E.Coli in Organic Food Leads to 50 Dead in Germany
As everyone knows, Mother Nature not only knows best but means us no harm: and therefore, the less we mess around with her and her products, the better. Although many people may have remarked, more in sorrow than in anger, how small and shriveled organic vegetables often appear by comparison with those that have been treated with chemicals, it is obvious that they (the organic ones) must be better for us because they are nearer to what Mother Nature intended.
This item of faith took something of a knock recently with the outbreak of Shiga-toxin-producing E. coli food poisoning in Germany. It was no small matter: more than 4000 people suffered from it and more than 50 died.
Papers in the latest New England Journal of Medicine from the Robert Koch Institute in Germany trace the epidemic and describe its characteristics. Anyone who doubts the brilliance of modern epidemiological methods, and the astonishing rapidity with which they permit the cause of an outbreak to be traced, notwithstanding initial mistakes, should read this paper. What once took millennia to understand now takes weeks.

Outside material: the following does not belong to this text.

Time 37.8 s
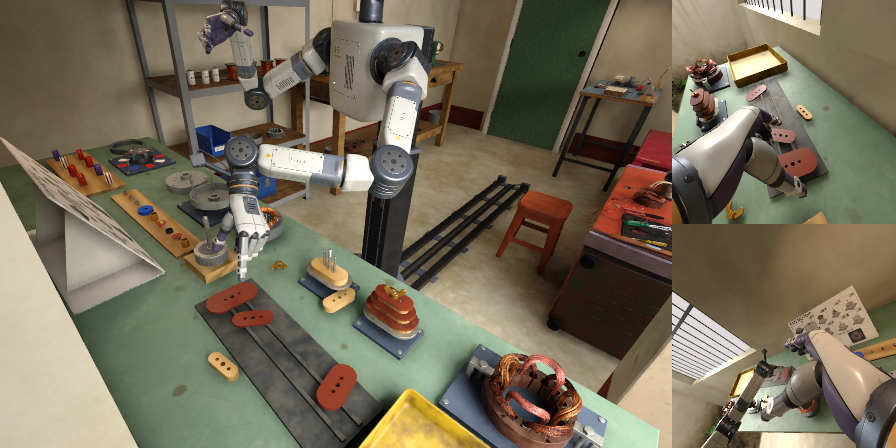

The authors used three methods, knowing as they did from clinical and laboratory studies that the epidemic was caused by E. coli. First, they asked people who had suffered from food poisoning, and a series of controls, what they had eaten. Second, they asked the same question of people who had eaten in a restaurant in a town geographically central to the outbreak. Finally, they traced individual outbreaks to an original, single source.
The epidemic was caused by eating raw bean sprouts grown at an organic farm where the products had probably been contaminated from seeds imported from Egypt as long as two years before. One of the curious things about the epidemic was that more women suffered from it than men, presumably because women are (at least in Germany) more anxious to eat healthily than men.